My description of what I think Merlin's thoughts on Uther are, and Uther's irrational hatred of magic.

R&R? I know you love me. :)


Being Arthur's lackey was nothing to get particularly excited about; Arthur was The Once and Future King of Camelot, and Merlin was a peasant from a different kingdom. It's not that he was ashamed of being a servant, because he honestly wasn't. It was saving Arthur's life time and time again, getting no credit whatsoever because he couldn't take it, because Uther Pendragon hated magic and the people and creatures that came from it and practiced it more than anything else. It was being required to hide who he truly was out of the fear of dying. The second any royal in Uther's court had an inkling that Merlin practiced magic, his head would be off. They were very few people Merlin had the pleasure of encountering that shared his ability, and fewer still of those who could understand the burden he carried. Yet, even he understood there were many who had it worse. There were the sorcerers who were hunted in every corner of the five kingdoms, forced away from all they loved and into hiding - here he thought of Balinor, of course; his reunion with his father was far too short lived. There were those who fell prey to bounty hunters, caged and sold to Uther like they were nothing more than a prized chicken, and those cursed to terrible fates for innocent and unintentional mistakes.

Years before Merlin came to Camelot, when Merlin was merely an infant, Uther brought about the Great Purge; he executed everyone who practiced magic or anyone simply suspected of doing so. He believed that magic was what made people evil; he believed it warped and manipulated a person so much that goodness no longer touched them, but Merlin knew the truth; the ability didn't make a person evil. Everyone has goodness and evil inside of them, and those who choose to act on the evil and push the goodness aside were the ones that practiced dark magic. The magic is only as good as the person who holds it.

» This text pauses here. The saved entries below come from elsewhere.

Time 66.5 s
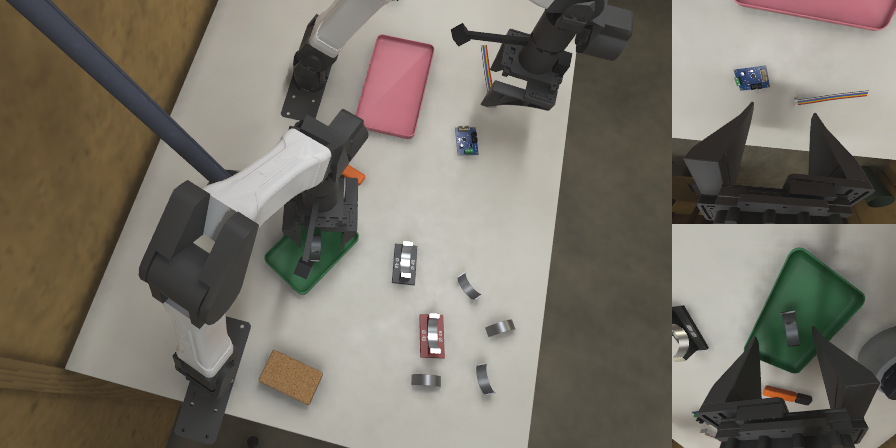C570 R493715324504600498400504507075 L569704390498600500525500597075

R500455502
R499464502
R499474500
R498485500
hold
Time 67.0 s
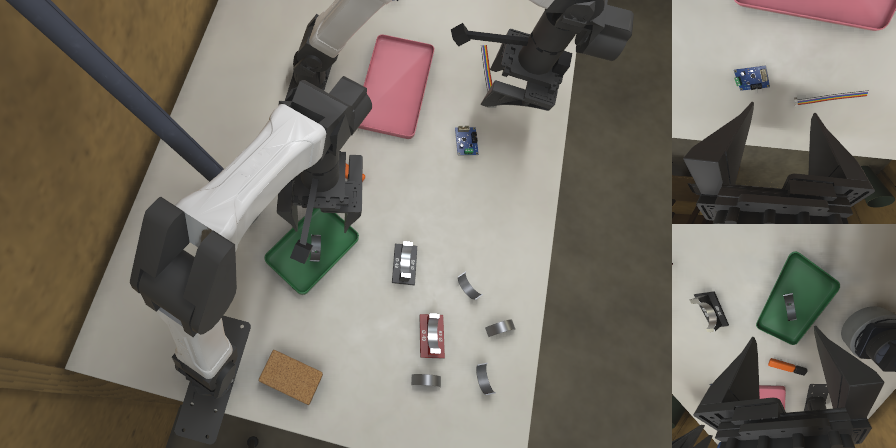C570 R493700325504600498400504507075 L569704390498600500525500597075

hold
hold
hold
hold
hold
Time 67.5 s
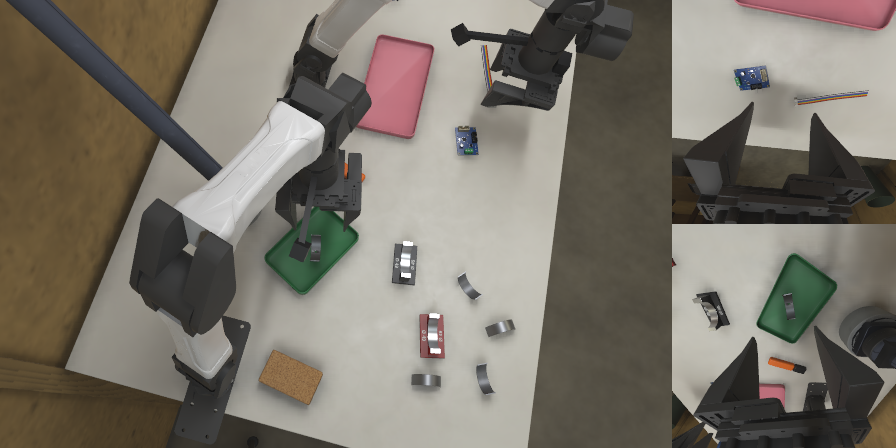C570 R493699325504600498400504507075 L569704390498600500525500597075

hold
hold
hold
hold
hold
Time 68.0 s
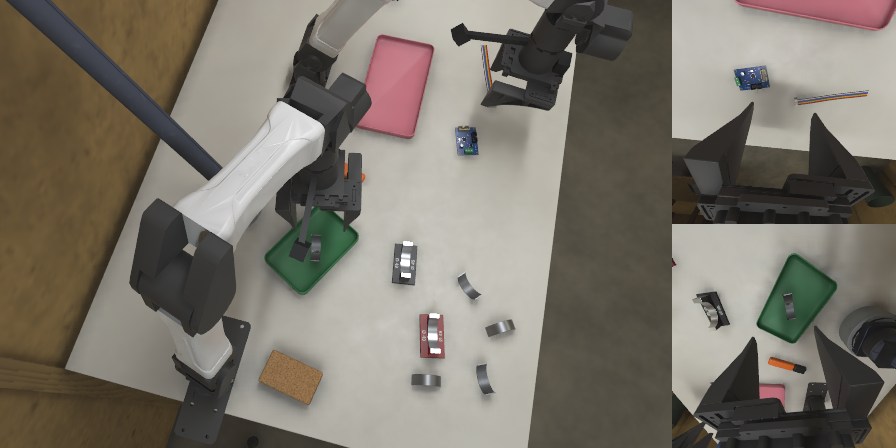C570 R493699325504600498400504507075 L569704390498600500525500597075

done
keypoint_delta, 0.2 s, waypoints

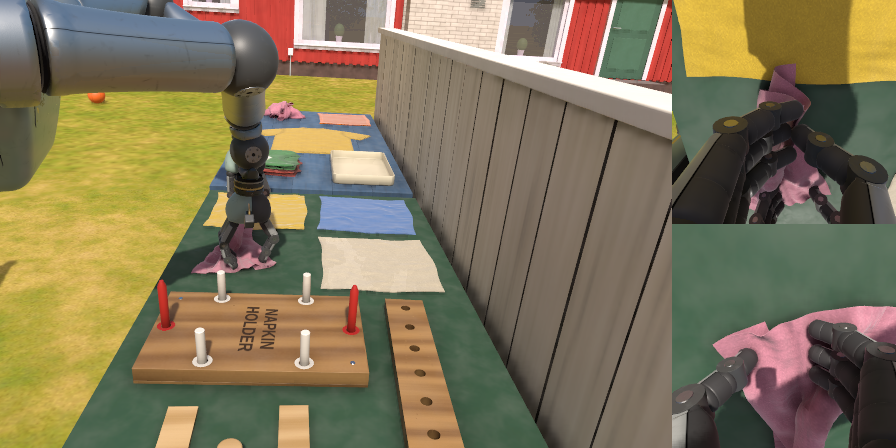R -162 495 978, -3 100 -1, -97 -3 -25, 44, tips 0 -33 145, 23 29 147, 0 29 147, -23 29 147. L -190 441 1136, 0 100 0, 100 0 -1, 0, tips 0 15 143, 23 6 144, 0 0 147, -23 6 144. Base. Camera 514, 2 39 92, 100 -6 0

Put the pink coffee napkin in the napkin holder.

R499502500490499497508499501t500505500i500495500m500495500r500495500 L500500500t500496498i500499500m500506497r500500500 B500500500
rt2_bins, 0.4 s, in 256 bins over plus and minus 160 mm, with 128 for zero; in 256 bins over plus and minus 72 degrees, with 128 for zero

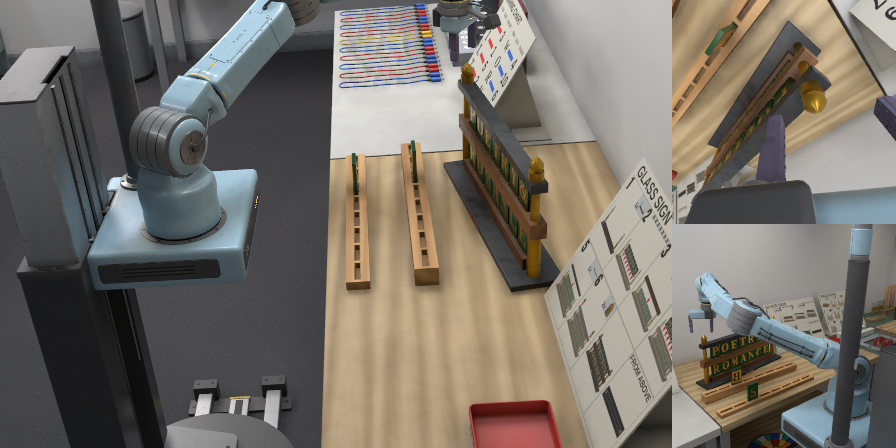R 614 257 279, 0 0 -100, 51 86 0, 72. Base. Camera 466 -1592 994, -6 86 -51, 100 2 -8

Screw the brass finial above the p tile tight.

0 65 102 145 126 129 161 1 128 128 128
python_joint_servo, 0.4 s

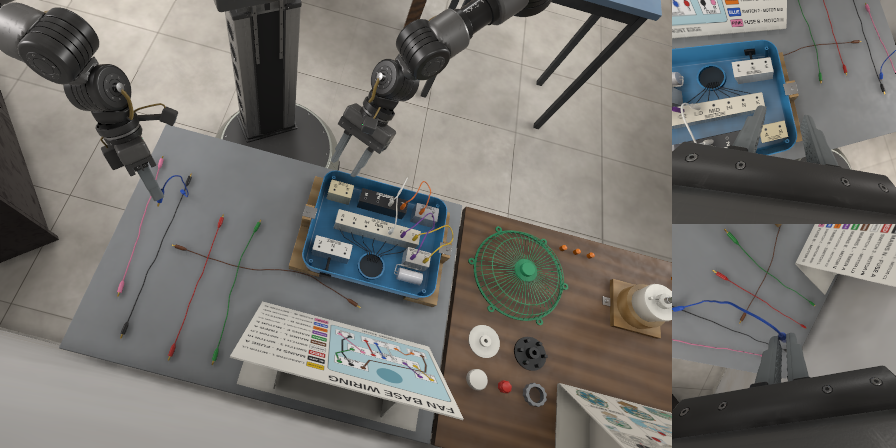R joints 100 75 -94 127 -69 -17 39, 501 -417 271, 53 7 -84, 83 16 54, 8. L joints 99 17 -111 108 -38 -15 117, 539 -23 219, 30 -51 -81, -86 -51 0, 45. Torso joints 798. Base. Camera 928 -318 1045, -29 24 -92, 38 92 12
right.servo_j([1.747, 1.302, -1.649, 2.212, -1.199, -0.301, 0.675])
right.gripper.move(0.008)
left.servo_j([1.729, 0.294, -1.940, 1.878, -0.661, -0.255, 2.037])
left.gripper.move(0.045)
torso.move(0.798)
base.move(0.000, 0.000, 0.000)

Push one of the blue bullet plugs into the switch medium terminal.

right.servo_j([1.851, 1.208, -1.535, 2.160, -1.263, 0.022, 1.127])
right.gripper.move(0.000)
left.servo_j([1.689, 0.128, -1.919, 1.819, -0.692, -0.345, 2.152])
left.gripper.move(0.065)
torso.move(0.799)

While Merlin himself didn't originally know what fueled Uther's hatred, Analise, whose specialty in magic was memory charms and unlocking the secrets of another's mind, eventually clued him in.

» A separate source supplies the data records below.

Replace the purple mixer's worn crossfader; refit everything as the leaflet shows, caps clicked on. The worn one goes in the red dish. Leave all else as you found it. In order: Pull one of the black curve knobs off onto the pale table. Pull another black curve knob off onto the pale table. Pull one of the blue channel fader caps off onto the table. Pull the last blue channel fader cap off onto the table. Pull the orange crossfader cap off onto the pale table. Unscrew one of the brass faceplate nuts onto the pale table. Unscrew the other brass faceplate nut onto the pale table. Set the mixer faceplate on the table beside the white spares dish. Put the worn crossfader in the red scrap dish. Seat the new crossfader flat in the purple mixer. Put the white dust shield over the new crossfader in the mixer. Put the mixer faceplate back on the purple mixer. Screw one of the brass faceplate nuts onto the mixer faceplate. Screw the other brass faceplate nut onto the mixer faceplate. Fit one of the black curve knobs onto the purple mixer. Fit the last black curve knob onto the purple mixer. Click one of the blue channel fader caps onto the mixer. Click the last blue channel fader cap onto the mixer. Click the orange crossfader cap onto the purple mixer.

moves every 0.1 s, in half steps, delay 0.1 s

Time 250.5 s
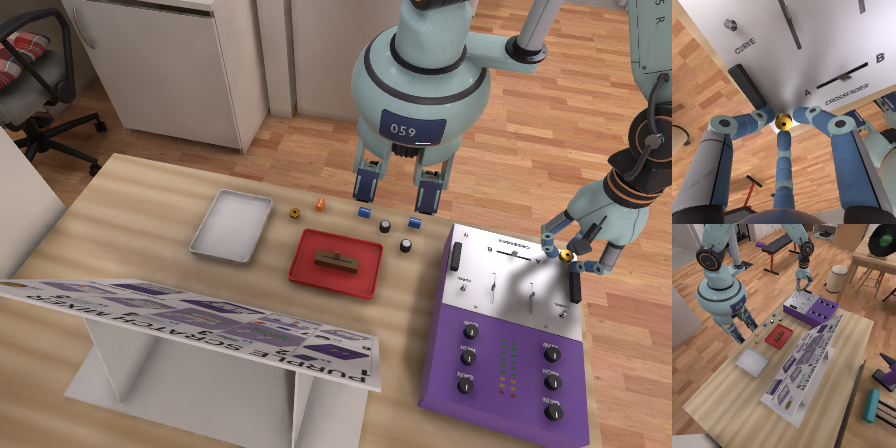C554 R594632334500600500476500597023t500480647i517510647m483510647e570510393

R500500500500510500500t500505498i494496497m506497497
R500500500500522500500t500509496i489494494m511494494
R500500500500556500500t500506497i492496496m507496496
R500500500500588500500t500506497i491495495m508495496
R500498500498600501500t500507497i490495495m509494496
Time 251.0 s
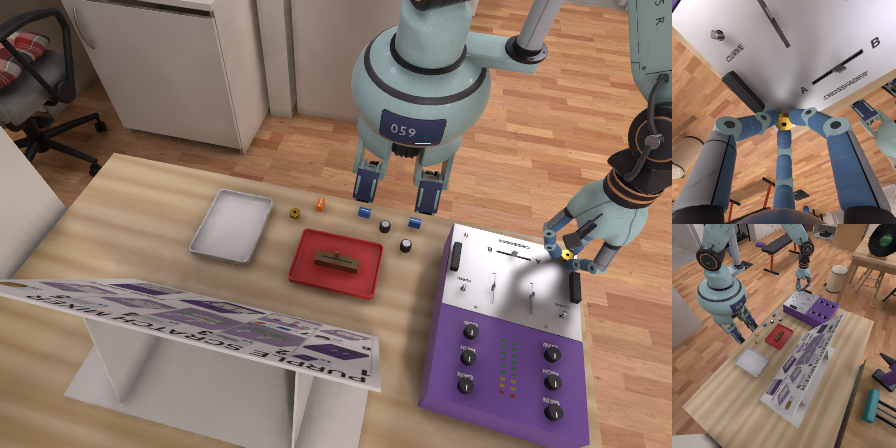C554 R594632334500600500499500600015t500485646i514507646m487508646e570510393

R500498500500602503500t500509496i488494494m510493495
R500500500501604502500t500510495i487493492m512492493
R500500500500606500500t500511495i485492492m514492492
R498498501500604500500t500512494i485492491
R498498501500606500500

When Uther wanted an heir that his wife couldn't give him, Nimueh, Uther's friend at the time, used magic to give him just that. Uther's wife Ygraine died giving birth to Arthur; that was the balance of the universe. In order to create a life, in this instance, Arthur's, there had to be a death in its place, that of Ygraine. Convinced Nimueh had done this intentionally, or something of the like, Uther became furious, seeking retribution for his wife's death, which was the very start of the Great Purge.

It all gave Merlin ample reason to hate Uther, and rightfully so.

But he didn't. No, truly, deep down, he knew he didn't hate Uther.

Merlin couldn't believe that the single occasion of a misuse in magic justified the killing of hundreds of sorcerers and brilliant creatures of magic and an outright hatred of the entire practice, but he soon learned for himself that when someone takes away the woman a man loves, there's nothing he wouldn't do to get her back.